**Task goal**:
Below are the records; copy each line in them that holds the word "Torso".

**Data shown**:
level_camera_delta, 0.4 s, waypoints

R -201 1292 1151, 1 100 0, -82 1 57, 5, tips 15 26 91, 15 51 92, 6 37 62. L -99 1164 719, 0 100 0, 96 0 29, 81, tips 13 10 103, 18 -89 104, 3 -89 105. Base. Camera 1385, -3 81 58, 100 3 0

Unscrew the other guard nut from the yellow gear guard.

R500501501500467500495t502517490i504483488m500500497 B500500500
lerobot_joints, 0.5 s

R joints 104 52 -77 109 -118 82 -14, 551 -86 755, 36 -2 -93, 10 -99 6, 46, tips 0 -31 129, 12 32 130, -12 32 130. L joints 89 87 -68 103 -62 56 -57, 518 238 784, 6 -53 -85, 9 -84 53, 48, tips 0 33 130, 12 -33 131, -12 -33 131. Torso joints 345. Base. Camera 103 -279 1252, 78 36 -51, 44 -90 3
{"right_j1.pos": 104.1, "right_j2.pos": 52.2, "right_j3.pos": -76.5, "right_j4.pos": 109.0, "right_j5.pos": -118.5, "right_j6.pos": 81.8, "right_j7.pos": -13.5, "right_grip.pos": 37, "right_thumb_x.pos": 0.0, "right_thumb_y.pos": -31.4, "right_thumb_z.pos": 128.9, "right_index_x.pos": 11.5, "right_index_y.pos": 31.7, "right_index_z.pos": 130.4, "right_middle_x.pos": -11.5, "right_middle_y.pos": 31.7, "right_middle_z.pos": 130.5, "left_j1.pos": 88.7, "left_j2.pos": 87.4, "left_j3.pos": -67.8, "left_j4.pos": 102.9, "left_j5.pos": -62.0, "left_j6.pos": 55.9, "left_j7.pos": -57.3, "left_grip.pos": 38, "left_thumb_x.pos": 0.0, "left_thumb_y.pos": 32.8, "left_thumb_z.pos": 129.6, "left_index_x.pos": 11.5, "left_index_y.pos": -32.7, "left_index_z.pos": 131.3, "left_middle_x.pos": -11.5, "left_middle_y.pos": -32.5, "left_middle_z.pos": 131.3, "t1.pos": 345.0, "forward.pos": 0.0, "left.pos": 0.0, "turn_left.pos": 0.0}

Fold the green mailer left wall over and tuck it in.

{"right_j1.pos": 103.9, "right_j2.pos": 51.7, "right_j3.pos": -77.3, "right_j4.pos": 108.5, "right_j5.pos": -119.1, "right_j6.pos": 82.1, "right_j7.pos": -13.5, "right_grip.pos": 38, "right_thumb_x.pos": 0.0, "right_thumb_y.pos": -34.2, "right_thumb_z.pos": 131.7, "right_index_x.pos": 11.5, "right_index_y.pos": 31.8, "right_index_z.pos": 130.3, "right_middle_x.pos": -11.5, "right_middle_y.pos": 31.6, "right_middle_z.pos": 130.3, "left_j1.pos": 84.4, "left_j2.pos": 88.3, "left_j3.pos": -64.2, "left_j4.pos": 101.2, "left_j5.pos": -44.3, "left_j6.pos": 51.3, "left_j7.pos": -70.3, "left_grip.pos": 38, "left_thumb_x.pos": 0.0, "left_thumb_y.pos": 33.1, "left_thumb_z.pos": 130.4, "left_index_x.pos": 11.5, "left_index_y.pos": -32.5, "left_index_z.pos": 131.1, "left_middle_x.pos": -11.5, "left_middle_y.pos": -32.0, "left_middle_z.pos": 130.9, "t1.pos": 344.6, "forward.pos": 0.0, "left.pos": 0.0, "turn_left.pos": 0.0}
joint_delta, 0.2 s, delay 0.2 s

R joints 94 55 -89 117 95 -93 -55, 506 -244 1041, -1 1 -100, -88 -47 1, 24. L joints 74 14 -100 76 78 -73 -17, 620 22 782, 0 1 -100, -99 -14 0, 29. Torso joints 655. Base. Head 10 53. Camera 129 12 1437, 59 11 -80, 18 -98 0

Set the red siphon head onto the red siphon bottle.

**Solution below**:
R joints 104 52 -77 109 -118 82 -14, 551 -86 755, 36 -2 -93, 10 -99 6, 46, tips 0 -31 129, 12 32 130, -12 32 130. L joints 89 87 -68 103 -62 56 -57, 518 238 784, 6 -53 -85, 9 -84 53, 48, tips 0 33 130, 12 -33 131, -12 -33 131. Torso joints 345. Base. Camera 103 -279 1252, 78 36 -51, 44 -90 3
R joints 94 55 -89 117 95 -93 -55, 506 -244 1041, -1 1 -100, -88 -47 1, 24. L joints 74 14 -100 76 78 -73 -17, 620 22 782, 0 1 -100, -99 -14 0, 29. Torso joints 655. Base. Head 10 53. Camera 129 12 1437, 59 11 -80, 18 -98 0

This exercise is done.